If C(x) = 13000 + 600x − 1.8x^2 + 0.004x^3 is the cost function and
p(x) = 4200 − 6x is the demand function, find the level of output that maximizes utility. (Hint: If utility is maximized, then marginal revenue equals marginal cost.)
define "utility", not familiar with this kind of math
To find the level of output that maximizes utility, we need to find the output level where the marginal revenue equals the marginal cost. The marginal revenue is the derivative of the demand function p(x), and the marginal cost is the derivative of the cost function C(x).
Step 1: Find the equation for marginal revenue (MR).
MR = p'(x)
Given: p(x) = 4200 - 6x
Take the derivative with respect to x:
p'(x) = -6
So, the equation for marginal revenue is MR = -6.

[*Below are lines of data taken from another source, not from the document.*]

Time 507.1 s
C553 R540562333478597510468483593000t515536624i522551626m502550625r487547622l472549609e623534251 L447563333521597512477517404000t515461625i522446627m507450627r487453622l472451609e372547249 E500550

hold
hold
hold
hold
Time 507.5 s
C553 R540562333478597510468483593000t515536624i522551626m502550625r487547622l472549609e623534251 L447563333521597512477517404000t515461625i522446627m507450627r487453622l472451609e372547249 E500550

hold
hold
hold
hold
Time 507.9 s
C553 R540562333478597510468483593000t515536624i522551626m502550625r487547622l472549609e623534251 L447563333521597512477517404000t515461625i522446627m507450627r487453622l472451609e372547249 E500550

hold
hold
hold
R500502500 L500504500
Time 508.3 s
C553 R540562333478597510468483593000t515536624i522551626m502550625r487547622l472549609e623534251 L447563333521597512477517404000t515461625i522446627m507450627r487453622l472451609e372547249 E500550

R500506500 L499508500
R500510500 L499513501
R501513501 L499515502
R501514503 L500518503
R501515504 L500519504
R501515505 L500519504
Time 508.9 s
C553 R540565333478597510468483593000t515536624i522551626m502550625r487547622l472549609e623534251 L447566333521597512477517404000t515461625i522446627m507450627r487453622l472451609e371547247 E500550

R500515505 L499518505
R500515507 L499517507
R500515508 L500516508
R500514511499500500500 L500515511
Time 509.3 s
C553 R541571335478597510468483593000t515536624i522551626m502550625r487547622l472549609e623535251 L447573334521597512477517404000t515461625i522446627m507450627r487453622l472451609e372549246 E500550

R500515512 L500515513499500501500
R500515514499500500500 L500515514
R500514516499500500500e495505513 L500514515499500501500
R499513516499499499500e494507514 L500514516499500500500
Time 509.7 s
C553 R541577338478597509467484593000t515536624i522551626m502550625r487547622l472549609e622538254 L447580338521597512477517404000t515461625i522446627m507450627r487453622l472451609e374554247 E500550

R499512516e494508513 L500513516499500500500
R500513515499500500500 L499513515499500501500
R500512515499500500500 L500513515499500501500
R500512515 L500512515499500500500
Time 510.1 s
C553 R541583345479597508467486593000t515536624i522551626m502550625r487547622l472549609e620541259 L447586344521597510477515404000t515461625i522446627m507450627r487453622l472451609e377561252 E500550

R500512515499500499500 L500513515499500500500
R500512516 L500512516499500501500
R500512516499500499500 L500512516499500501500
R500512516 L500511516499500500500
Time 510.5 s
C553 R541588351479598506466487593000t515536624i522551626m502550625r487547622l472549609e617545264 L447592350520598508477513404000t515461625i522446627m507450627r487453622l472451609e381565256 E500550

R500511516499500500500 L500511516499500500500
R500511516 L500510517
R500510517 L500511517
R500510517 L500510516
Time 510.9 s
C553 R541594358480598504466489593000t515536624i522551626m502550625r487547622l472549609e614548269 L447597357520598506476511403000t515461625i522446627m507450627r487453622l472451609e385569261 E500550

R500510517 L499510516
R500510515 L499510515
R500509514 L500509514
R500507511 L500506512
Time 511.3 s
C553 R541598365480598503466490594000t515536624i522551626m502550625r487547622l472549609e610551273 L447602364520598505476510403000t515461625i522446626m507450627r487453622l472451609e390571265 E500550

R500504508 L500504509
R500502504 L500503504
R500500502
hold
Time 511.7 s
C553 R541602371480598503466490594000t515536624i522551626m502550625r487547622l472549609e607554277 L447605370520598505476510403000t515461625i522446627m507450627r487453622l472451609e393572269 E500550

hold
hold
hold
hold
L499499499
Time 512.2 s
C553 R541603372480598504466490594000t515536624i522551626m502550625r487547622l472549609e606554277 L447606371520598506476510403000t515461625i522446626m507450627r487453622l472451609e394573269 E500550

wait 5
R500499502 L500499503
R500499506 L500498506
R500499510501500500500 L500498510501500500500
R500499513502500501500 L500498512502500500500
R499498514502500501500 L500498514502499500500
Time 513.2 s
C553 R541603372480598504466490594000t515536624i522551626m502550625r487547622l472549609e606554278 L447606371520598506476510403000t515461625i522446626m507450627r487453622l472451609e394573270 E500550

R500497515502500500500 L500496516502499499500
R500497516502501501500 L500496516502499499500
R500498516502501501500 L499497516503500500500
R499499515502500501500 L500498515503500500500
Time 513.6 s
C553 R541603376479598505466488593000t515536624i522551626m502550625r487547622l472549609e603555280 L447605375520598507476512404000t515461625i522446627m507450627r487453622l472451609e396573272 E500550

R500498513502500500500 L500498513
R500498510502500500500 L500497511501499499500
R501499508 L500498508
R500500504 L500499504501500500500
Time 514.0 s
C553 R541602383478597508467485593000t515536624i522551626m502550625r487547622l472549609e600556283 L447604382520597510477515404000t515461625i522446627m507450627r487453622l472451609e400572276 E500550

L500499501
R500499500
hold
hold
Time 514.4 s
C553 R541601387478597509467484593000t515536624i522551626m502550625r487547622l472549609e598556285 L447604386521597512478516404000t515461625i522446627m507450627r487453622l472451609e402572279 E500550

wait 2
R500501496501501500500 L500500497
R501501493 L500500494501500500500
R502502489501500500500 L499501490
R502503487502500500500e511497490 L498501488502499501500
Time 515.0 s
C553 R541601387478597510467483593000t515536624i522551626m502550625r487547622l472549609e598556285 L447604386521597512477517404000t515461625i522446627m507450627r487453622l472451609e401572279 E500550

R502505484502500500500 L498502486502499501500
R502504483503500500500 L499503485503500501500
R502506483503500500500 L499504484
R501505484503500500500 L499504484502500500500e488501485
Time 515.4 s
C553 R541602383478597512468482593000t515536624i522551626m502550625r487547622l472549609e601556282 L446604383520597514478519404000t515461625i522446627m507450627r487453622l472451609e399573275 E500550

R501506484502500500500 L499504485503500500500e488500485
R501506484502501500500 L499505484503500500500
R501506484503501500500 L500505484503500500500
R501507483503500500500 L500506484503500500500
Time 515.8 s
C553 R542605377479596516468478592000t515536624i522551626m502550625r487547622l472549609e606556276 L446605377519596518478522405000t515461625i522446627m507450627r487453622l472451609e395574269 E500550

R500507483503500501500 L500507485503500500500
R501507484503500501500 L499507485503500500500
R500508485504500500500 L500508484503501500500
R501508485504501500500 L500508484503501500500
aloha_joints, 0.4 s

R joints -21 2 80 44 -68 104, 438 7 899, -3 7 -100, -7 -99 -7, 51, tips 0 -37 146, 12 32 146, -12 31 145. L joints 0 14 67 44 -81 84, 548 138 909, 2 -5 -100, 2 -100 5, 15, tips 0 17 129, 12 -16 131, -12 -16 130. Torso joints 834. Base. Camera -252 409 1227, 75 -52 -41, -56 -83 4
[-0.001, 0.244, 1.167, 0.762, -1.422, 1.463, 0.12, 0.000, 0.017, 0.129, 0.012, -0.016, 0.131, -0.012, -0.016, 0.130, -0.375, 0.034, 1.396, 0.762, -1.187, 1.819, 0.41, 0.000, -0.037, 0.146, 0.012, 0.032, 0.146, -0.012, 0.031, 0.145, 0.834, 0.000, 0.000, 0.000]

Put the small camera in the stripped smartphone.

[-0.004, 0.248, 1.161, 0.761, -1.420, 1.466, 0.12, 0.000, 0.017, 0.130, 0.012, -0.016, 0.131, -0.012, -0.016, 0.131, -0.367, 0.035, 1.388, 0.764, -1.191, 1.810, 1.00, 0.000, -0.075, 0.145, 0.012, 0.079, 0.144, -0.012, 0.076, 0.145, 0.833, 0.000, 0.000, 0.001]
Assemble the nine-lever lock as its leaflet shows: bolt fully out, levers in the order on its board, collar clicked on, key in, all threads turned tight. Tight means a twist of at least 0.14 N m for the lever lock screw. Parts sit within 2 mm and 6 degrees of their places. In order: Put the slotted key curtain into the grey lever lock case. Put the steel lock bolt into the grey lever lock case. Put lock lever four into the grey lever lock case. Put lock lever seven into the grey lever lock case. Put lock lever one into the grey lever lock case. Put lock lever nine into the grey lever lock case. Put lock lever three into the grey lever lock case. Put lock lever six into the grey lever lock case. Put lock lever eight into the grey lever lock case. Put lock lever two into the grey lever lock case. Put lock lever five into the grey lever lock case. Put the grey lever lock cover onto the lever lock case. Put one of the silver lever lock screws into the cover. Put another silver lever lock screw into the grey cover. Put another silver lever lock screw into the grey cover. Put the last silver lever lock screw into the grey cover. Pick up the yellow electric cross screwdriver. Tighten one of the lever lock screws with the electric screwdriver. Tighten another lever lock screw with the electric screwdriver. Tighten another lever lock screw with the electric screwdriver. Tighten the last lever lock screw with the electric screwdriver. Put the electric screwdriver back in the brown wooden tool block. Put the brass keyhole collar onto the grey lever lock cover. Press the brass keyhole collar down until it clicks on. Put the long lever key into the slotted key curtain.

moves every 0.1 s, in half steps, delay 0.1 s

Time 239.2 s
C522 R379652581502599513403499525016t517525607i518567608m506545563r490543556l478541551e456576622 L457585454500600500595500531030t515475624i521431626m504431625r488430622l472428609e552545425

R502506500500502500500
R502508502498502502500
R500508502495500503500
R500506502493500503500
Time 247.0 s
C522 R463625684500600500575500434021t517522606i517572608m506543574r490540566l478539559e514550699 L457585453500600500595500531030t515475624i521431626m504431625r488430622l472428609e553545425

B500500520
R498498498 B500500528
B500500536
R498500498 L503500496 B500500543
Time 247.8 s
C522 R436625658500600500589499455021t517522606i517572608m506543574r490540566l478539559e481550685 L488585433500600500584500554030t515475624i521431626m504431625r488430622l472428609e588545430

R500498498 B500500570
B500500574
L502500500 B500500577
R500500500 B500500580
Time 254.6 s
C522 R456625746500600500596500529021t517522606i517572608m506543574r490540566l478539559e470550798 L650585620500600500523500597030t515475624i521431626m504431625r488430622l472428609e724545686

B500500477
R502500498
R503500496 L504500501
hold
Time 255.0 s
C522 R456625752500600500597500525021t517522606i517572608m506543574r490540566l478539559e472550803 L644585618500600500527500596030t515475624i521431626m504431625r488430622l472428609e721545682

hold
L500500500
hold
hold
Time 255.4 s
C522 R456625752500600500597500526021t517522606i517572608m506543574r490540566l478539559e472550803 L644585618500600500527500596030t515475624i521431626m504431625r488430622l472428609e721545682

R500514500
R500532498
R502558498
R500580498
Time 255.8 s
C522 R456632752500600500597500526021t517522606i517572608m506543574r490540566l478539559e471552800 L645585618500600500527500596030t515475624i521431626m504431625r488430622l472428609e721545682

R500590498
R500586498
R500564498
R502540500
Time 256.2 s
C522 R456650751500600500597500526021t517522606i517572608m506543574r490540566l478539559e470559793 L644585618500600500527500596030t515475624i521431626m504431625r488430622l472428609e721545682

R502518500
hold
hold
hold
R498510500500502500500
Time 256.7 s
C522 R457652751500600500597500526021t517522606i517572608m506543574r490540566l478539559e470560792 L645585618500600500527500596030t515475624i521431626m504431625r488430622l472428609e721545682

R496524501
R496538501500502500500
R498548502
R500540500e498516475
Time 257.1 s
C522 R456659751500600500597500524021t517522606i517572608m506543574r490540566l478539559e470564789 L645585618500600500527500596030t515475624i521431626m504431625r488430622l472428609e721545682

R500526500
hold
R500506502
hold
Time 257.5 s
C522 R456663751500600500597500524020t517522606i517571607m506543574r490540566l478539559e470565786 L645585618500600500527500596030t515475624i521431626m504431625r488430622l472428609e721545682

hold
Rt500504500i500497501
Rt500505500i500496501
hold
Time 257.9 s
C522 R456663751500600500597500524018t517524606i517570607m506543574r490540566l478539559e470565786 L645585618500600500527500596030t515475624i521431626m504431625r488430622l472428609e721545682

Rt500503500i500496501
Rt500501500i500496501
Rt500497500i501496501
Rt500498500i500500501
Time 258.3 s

Step 2: Find the equation for marginal cost (MC).
MC = C'(x)
Given: C(x) = 13000 + 600x - 1.8x^2 + 0.004x^3
Take the derivative with respect to x:
C'(x) = 600 - 3.6x + 0.012x^2
So, the equation for marginal cost is MC = 600 - 3.6x + 0.012x^2.
Step 3: Set MR equal to MC and solve for x.
-6 = 600 - 3.6x + 0.012x^2
This equation is a quadratic equation. Rearrange the equation to make it equal to zero:
0.012x^2 - 3.6x + 606 = 0
Now, solve this quadratic equation using the quadratic formula: x = (-b ± √(b^2 - 4ac)) / 2a
a = 0.012, b = -3.6, c = 606
x = (3.6 ± √((-3.6)^2 - 4 * 0.012 * 606)) / (2 * 0.012)
Simplifying the expression inside the square root:
x = (3.6 ± √(12.96 - 2904.48)) / 0.024
x = (3.6 ± √(-2891.52)) / 0.024
Since the square root of a negative number is not real, it means there is no real solution for x. This means there is no level of output that maximizes utility according to the given functions.